---
title: "SML201 Precept 7 Solutions, Spring 2020"
output: html_document
---
```{r setup, include=FALSE}
knitr::opts_chunk$set(echo = TRUE)
library(tidyverse)
```
### Problem 3
```{r}
titanic <- read.csv("http://guerzhoy.princeton.edu/201s20/titanic.csv")
```
*Learning goals*
* Understand calibration and FPR parity
* Be able to implement checks for calibration and quantities such as FPR/PPV/etc. parity
#### False Positive Parity
```{r}
get.FPR <- function(fit, data){
dat.neg <- data %>% filter(Survived == 0)
pred <- predict(fit, newdata = dat.neg, type = "response") > 0.5
mean(pred == 1)
}
fit <- glm(Survived ~ Sex + Age + Pclass, family = binomial, data = titanic)
FPR.m <- get.FPR(fit, titanic %>% filter(Sex == "male"))
FPR.f <- get.FPR(fit, titanic %>% filter(Sex == "female"))
data.frame(FPR.m = FPR.m, FPR.f = FPR.f)
```
The false positive rates vary quite dramatically between female and male passengers.
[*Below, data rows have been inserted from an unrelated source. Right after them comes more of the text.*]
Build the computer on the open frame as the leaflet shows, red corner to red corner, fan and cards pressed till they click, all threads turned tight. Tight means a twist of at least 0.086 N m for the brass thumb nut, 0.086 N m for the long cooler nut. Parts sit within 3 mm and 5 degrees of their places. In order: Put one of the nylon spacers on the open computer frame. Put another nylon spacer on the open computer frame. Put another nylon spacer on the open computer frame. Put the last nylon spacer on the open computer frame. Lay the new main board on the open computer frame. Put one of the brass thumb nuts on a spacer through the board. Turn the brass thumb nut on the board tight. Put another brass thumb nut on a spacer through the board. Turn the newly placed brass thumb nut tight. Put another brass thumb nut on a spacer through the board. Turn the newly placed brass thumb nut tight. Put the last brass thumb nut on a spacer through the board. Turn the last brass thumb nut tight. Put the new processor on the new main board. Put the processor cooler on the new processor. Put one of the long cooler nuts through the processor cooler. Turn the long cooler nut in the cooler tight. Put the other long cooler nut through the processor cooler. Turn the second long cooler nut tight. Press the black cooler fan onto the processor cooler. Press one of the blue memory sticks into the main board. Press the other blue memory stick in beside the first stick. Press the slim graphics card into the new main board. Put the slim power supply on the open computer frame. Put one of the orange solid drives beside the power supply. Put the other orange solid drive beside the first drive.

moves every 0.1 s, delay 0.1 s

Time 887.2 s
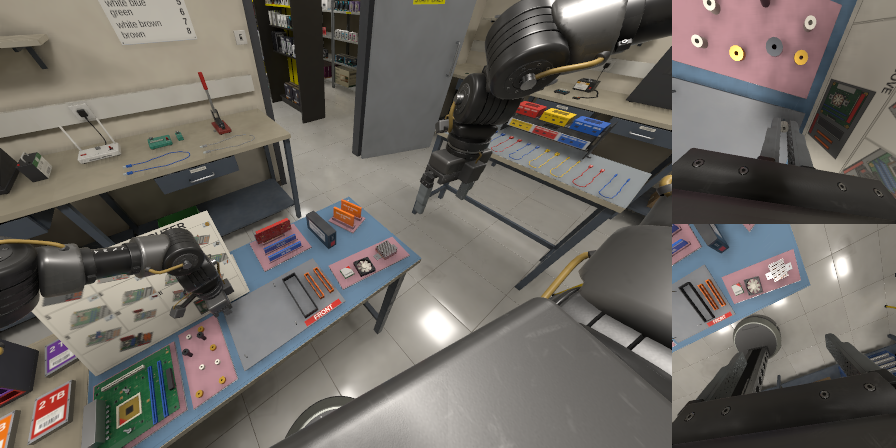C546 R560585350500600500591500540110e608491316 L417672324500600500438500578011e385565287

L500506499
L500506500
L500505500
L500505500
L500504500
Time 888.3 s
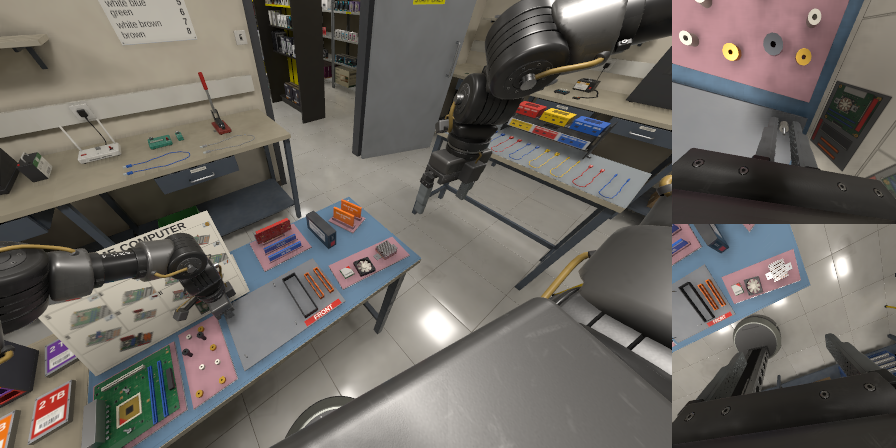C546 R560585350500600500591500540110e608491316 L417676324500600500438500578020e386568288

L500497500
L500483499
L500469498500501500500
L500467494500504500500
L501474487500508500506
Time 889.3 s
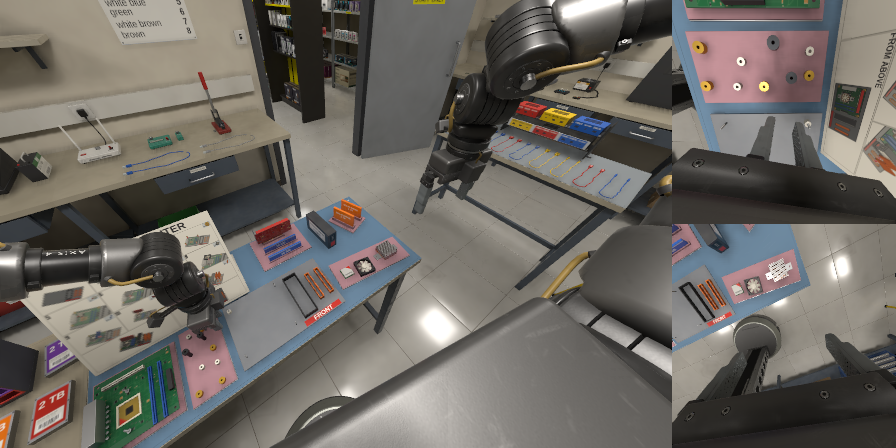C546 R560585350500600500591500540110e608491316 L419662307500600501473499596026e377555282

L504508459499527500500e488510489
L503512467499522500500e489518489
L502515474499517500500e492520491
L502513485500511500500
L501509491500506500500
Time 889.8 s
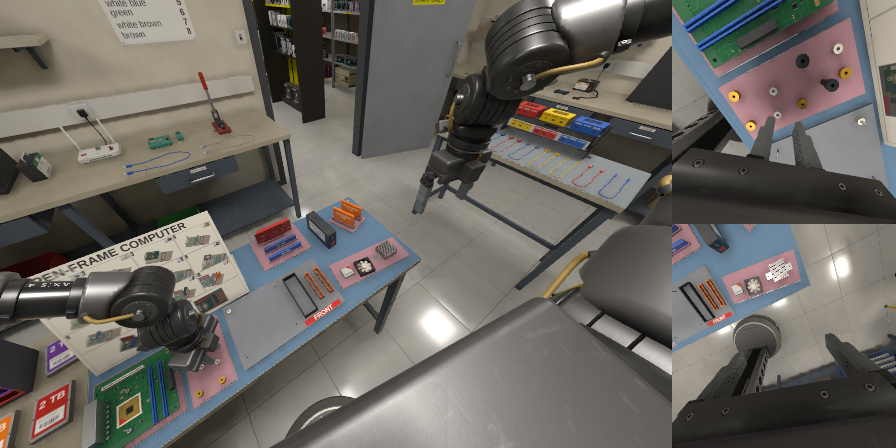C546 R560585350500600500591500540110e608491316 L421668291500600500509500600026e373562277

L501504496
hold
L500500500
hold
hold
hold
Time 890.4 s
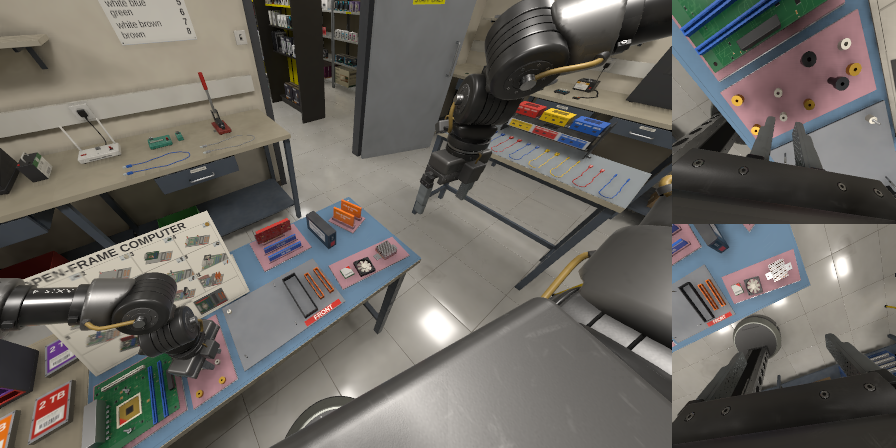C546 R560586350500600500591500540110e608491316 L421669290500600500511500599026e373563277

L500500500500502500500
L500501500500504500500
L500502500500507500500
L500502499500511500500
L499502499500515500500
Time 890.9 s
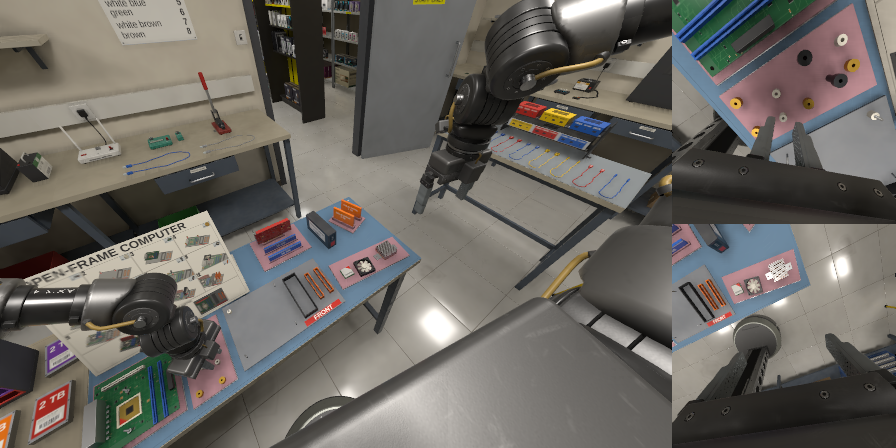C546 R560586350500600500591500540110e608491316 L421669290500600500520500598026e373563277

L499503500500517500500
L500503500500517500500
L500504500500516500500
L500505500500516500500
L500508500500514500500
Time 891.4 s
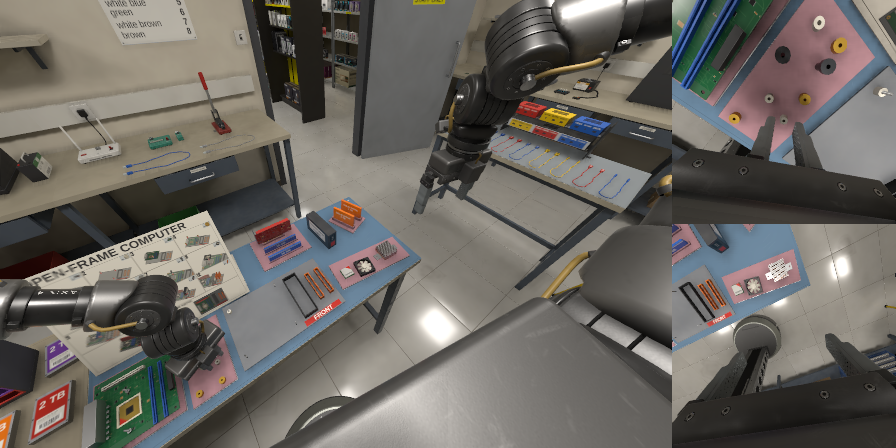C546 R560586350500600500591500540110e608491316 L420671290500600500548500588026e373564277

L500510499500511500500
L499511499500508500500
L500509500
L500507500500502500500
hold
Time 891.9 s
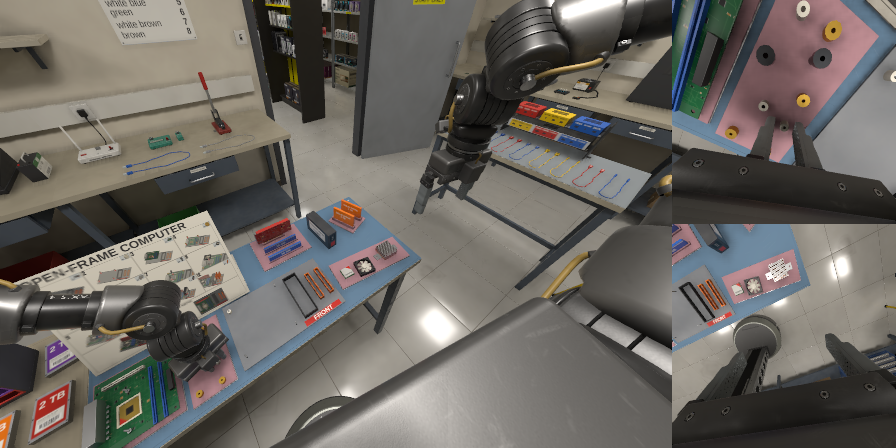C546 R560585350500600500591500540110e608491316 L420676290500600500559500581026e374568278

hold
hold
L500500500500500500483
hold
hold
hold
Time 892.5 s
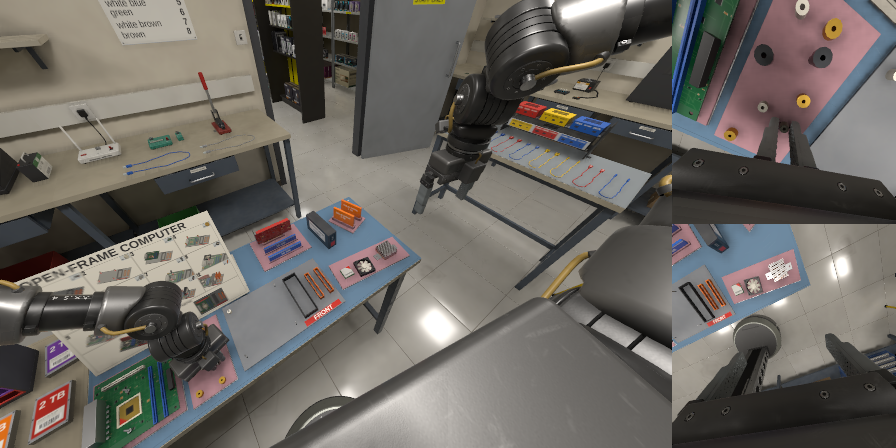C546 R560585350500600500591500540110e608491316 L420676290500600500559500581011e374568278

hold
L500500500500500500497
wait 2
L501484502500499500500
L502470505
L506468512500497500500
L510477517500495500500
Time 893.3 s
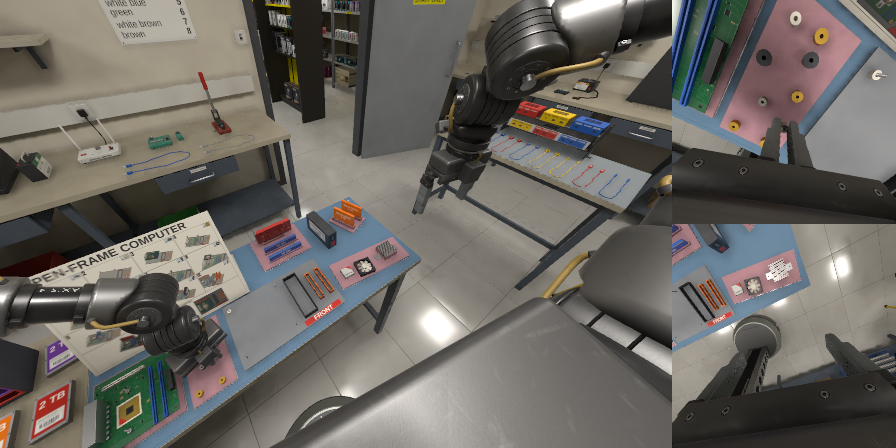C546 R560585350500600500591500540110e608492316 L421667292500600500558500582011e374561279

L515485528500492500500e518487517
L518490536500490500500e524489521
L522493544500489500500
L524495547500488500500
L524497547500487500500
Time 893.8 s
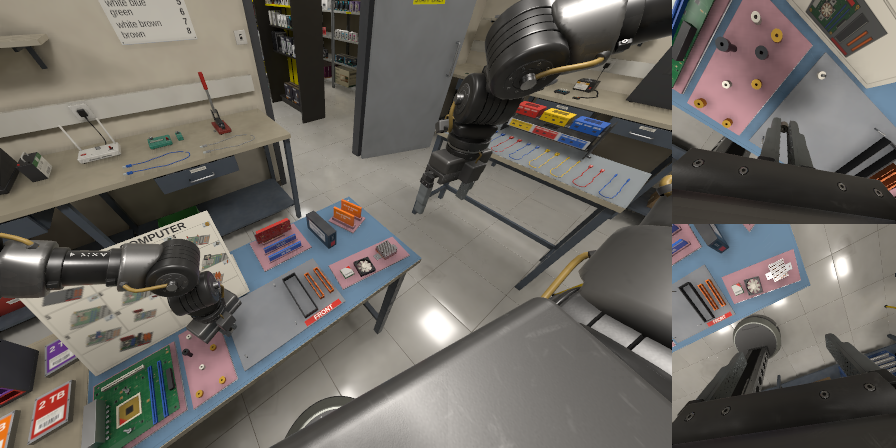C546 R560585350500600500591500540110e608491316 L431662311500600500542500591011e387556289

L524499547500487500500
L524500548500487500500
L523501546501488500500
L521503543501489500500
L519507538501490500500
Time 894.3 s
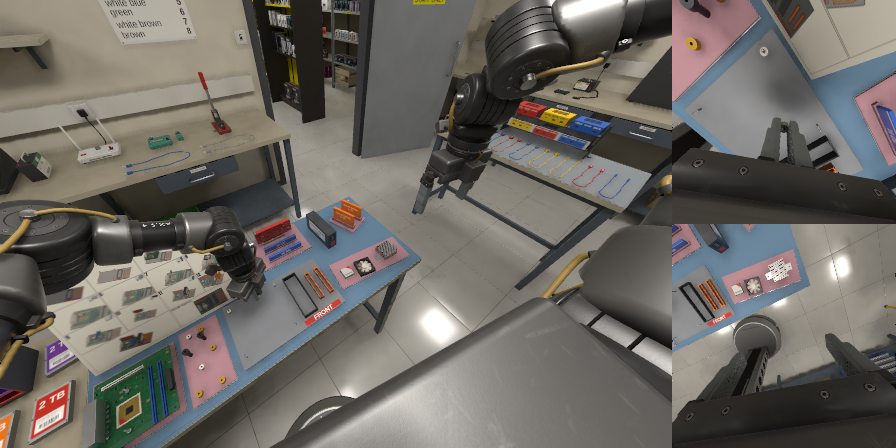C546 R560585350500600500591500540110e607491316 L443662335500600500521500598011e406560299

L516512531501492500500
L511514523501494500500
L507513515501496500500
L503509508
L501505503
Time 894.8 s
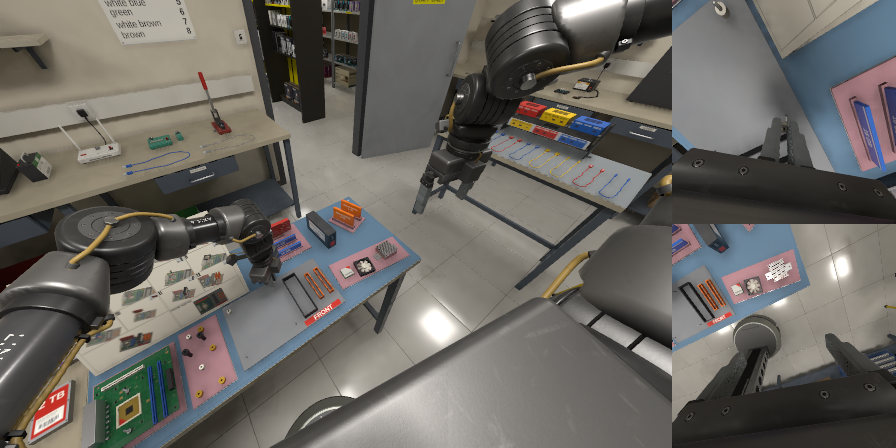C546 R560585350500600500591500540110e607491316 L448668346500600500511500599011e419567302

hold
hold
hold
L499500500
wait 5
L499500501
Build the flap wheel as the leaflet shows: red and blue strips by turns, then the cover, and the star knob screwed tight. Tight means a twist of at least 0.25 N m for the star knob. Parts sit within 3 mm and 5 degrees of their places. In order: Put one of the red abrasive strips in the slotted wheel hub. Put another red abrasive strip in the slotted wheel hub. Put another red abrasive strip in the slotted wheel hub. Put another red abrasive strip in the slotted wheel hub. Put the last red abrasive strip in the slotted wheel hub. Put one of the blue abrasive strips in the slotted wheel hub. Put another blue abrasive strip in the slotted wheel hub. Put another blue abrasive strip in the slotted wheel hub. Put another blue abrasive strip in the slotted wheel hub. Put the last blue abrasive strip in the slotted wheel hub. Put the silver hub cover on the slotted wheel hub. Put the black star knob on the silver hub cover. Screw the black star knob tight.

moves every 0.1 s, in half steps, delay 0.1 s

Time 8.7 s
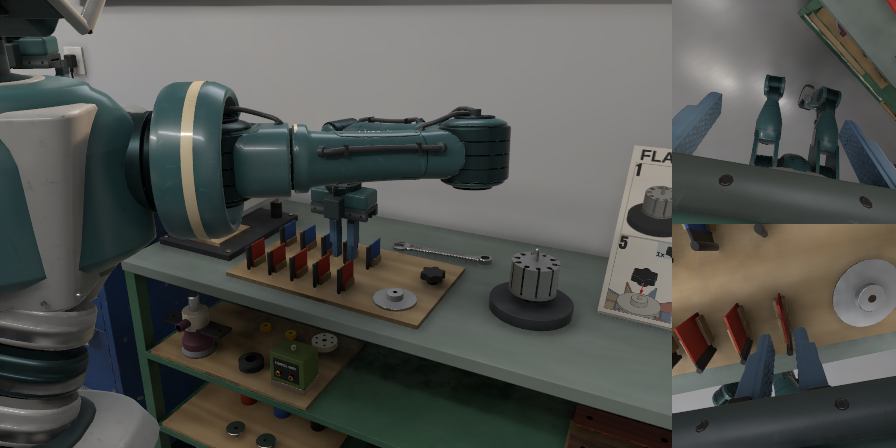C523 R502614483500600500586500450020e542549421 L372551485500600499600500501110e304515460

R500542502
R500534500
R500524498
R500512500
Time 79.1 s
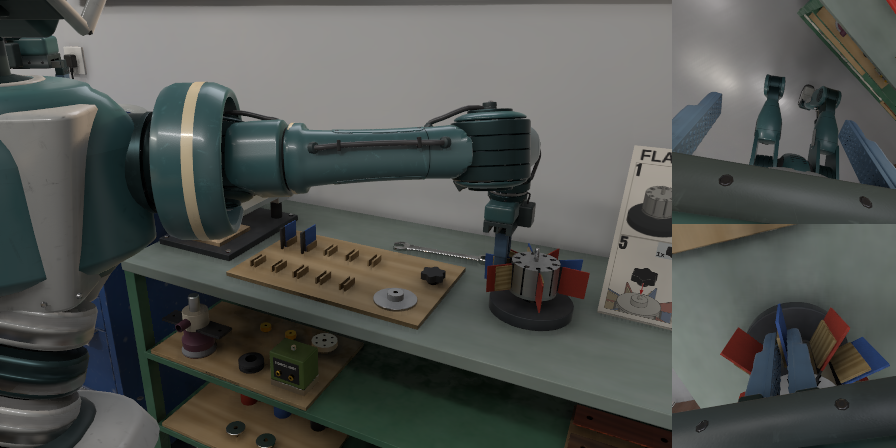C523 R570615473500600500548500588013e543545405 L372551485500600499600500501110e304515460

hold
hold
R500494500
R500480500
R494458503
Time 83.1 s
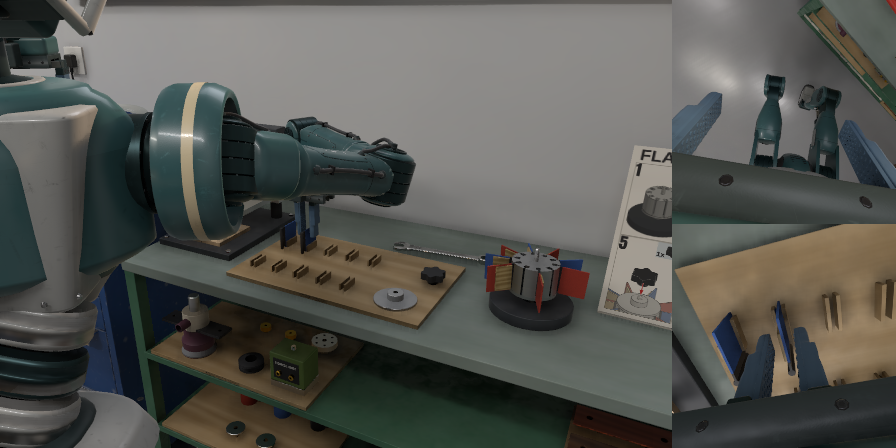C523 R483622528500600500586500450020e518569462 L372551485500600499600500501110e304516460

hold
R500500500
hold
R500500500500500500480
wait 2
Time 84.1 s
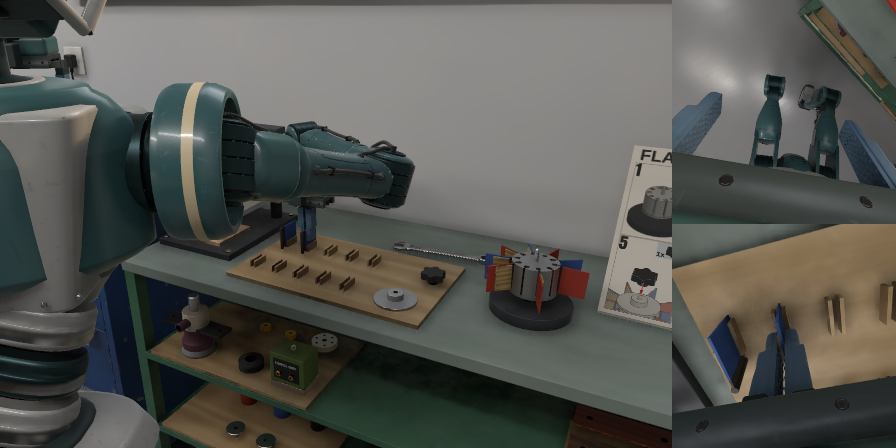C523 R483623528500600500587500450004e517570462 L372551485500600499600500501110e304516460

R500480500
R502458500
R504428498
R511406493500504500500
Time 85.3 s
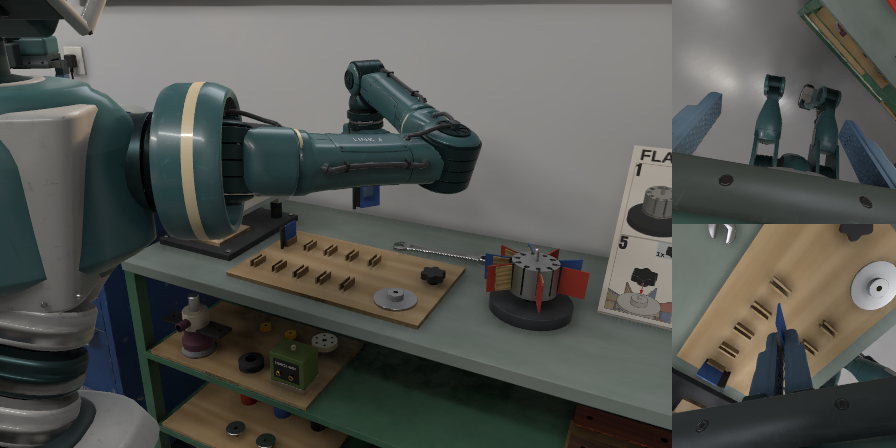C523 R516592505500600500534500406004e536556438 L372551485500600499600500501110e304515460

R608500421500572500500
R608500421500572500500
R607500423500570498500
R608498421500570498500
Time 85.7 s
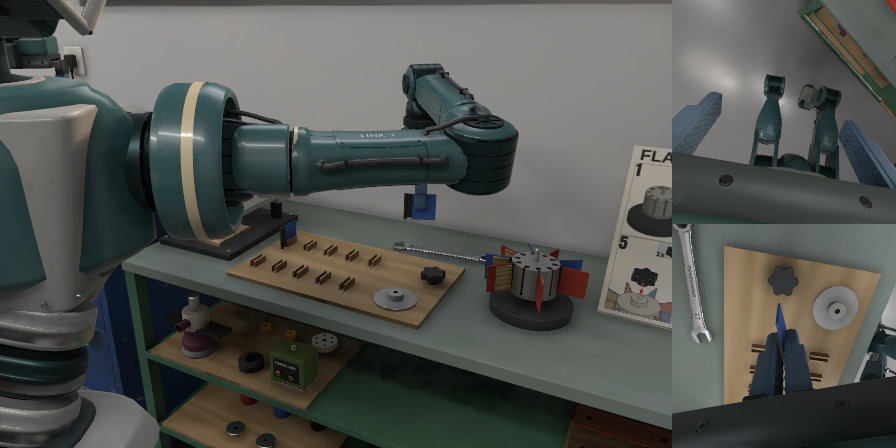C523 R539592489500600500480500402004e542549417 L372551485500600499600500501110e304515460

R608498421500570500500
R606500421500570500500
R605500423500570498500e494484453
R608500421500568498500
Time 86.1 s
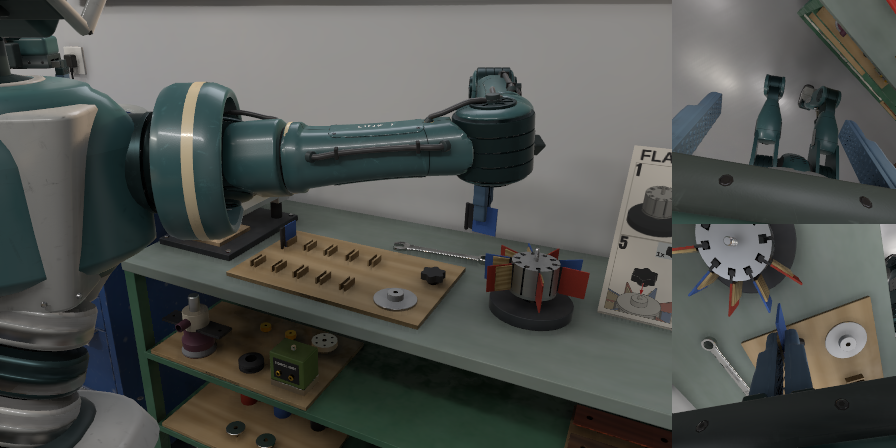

There is no false positive parity.
#### Calibration
```{r}
get.PPV <- function(fit, data){
data$pred <- predict(fit, newdata = data, type = "response") > 0.5
data.predpos <- data %>% filter(pred == 1)
mean(data.predpos$Survived == 1)
}
get.NPV <- function(fit, data){
data$pred <- predict(fit, newdata = data, type = "response") > 0.5
data.predneg <- data %>% filter(pred == 0)
mean(data.predneg$Survived == 0)
}
fit <- glm(Survived ~ Sex + Age + Pclass, family = binomial, data = titanic)
PPV.m <- get.PPV(fit, titanic %>% filter(Sex == "male"))
PPV.f <- get.PPV(fit, titanic %>% filter(Sex == "female"))
NPV.m <- get.NPV(fit, titanic %>% filter(Sex == "male"))
NPV.f <- get.NPV(fit, titanic %>% filter(Sex == "female"))
data.frame(sex = c("m", "f"), PPV = c(PPV.m, PPV.f), NPV = c(NPV.m, NPV.f))
```
Calibration is also not satisfied.
#### Extra material
We can try to see whether calibration is approximately satisfied by looking at the "decile scores" that we can obtain for the Titanic data:
```{r}
fit <- glm(Survived ~ Sex + Age + Pclass, family = binomial, data = titanic)
titanic$decile <- round(predict(fit, newdata = titanic, type = "response")*10)
titanic.surv <- titanic %>% group_by(decile, Sex) %>%
summarize(Surv.Rate = mean(Survived), Surv.Total = sum(Survived), n = n()) %>%
rowwise() %>%
mutate(surv.min = binom.test(Surv.Total, n, p = Surv.Rate)$conf.int[1],
surv.max = binom.test(Surv.Total, n, p = Surv.Rate)$conf.int[2]) %>%
ungroup() %>%
group_by(decile) %>%
filter(n() > 1)
ggplot(titanic.surv, mapping = aes(x = decile, y = Surv.Rate, fill = Sex)) +
geom_bar(stat = "identity", position = "dodge") +
geom_errorbar(mapping = aes(ymin = surv.min, ymax = surv.max), position = "dodge") +
scale_x_continuous(breaks = c(0:10))
```
We'd expect equal survival probabilities for the same deciles if there is calibration. As you can see, that is not exactly the case; furthermore, there are no male passangers at all in the top three deciles.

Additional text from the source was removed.